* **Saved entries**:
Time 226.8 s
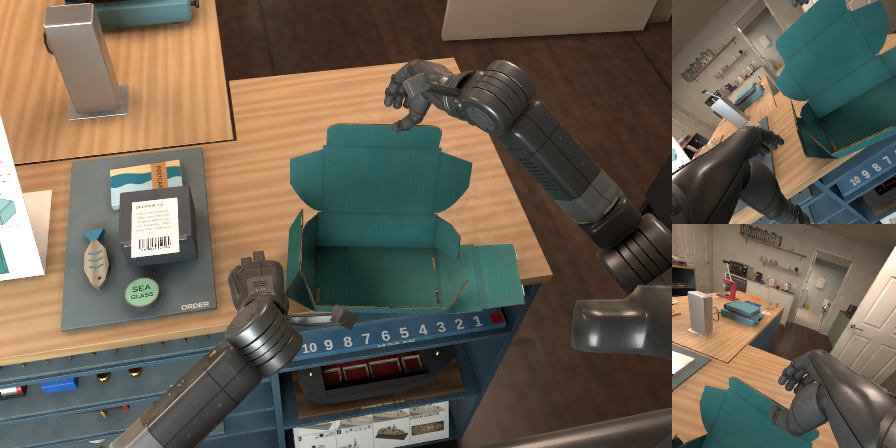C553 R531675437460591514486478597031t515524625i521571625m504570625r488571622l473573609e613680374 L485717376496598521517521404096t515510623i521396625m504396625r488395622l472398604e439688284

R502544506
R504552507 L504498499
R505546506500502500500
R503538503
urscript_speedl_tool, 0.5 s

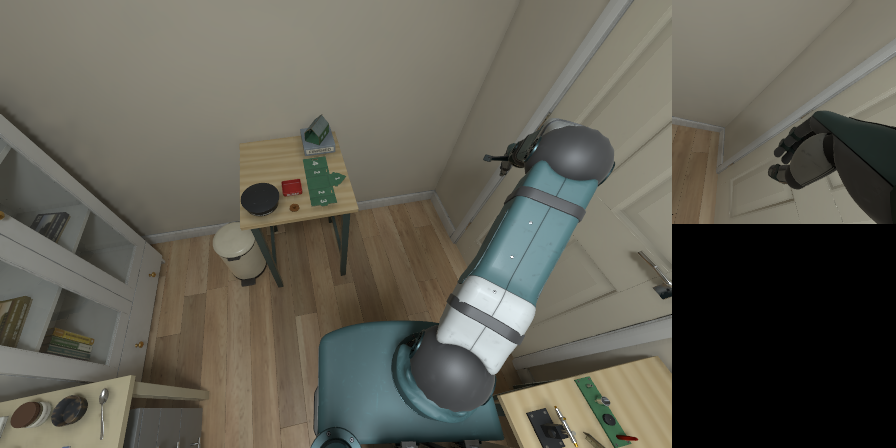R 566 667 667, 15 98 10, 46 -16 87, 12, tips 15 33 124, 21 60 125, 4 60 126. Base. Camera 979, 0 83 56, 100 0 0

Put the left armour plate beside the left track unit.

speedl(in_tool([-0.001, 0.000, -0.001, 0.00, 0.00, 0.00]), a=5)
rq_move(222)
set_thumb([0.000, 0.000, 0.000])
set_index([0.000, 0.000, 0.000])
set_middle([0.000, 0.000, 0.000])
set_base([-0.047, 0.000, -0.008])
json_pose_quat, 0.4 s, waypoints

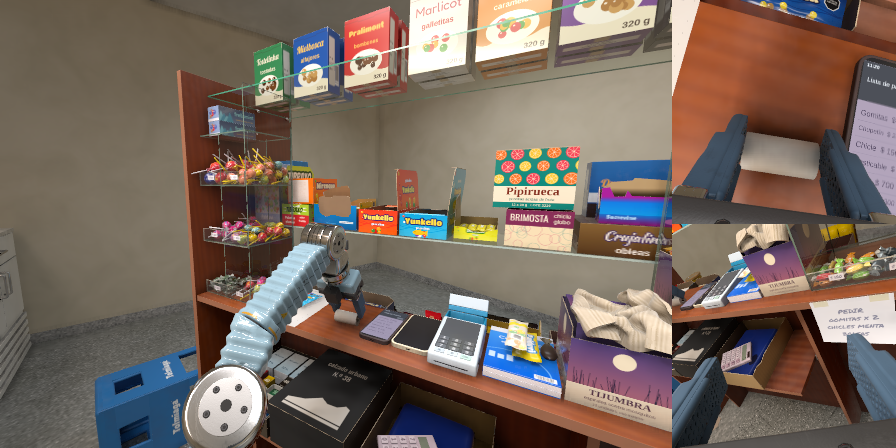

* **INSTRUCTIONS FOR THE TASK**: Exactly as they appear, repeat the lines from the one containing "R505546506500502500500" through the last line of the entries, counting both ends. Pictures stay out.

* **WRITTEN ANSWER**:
R505546506500502500500
R503538503
urscript_speedl_tool, 0.5 s

R 566 667 667, 15 98 10, 46 -16 87, 12, tips 15 33 124, 21 60 125, 4 60 126. Base. Camera 979, 0 83 56, 100 0 0

Put the left armour plate beside the left track unit.

speedl(in_tool([-0.001, 0.000, -0.001, 0.00, 0.00, 0.00]), a=5)
rq_move(222)
set_thumb([0.000, 0.000, 0.000])
set_index([0.000, 0.000, 0.000])
set_middle([0.000, 0.000, 0.000])
set_base([-0.047, 0.000, -0.008])
json_pose_quat, 0.4 s, waypoints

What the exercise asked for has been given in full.